Are we sure that messages have actually been sent over the fermi topic since the listener was implemented? The gcn.notices.swift.bat.guano topic is completely empty based on hop subscribe -s EARLIEST <kafka url>
I don't think anything has been sent over either tbh in quite some time.

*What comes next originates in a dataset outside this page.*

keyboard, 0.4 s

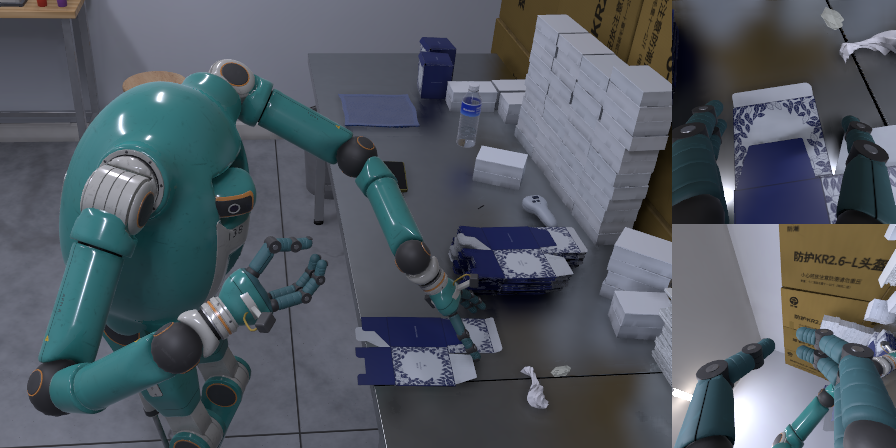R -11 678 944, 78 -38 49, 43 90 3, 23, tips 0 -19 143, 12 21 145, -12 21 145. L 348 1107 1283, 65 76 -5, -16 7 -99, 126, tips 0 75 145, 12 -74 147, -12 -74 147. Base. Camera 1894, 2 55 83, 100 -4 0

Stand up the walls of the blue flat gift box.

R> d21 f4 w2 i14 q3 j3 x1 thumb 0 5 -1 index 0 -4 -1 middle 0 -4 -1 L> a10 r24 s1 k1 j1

Many events do get pushed to the production Fermi topic and I think that would be more helpful as a testing tool for playground and test. I've also noticed some credential issues with those two instances that I should look into.
@brandon.piotrzkowski in the logs you posted above, the listener subscribes to kafka://kafka.test.gcn.nasa.gov instead of kafka://kafka.gcn.nasa.gov, so it would explain things if that broker doesn't have any messages. Has !1275 (merged) made it to deployment yet? If it has, the production instance isn't getting the right URL...
Yes production is listening to the correct (non test) topics:
[2023-08-09 08:26:51,248: INFO/MainProcess/MainThread] mingle: searching for neighbors[2023-08-09 08:26:51,256: WARNING/MainProcess/MainThread] No hostname was supplied. Reverting to default 'localhost'[2023-08-09 08:26:52,261: INFO/MainProcess/MainThread] mingle: all alone[2023-08-09 08:26:52,281: INFO/MainProcess/MainThread] Starting Kafka consumer, topics: kafka://kafka.gcn.nasa.gov/fermi.gbm.targeted.private.igwn kafka://kafka.gcn.nasa.gov/gcn.notices.swift.bat.guano[2023-08-09 08:26:52,283: INFO/MainProcess/MainThread] group ID not specified, generating a random group ID: h208u3m5eimufpih1o8fi25rd-EI9D1ZCJD7[2023-08-09 08:26:52,284: INFO/MainProcess/MainThread] connecting to kafka://kafka.gcn.nasa.gov[2023-08-09 08:26:52,709: INFO/MainProcess/MainThread] subscribing to topics: ['fermi.gbm.targeted.private.igwn'][2023-08-09 08:26:53,350: INFO/MainProcess/MainThread] group ID not specified, generating a random group ID: lnrsrnki3012536p12077bluc-1WMELT51CB[2023-08-09 08:26:53,352: INFO/MainProcess/MainThread] connecting to kafka://kafka.gcn.nasa.gov[2023-08-09 08:26:53,739: INFO/MainProcess/MainThread] subscribing to topics: ['gcn.notices.swift.bat.guano'][2023-08-09 08:26:54,458: INFO/MainProcess/fermi_KafkaConsumerThread] processing messages from stream[2023-08-09 08:26:54,459: INFO/MainProcess/swift_KafkaConsumerThread] processing messages from stream
I think I'm leaning towards the consumer working (at least up to the point of the last confirmed error) rather than something being catastrophically wrong. Again, I'd prefer us to listen to the production instance of Fermi due to the constant testing it provides.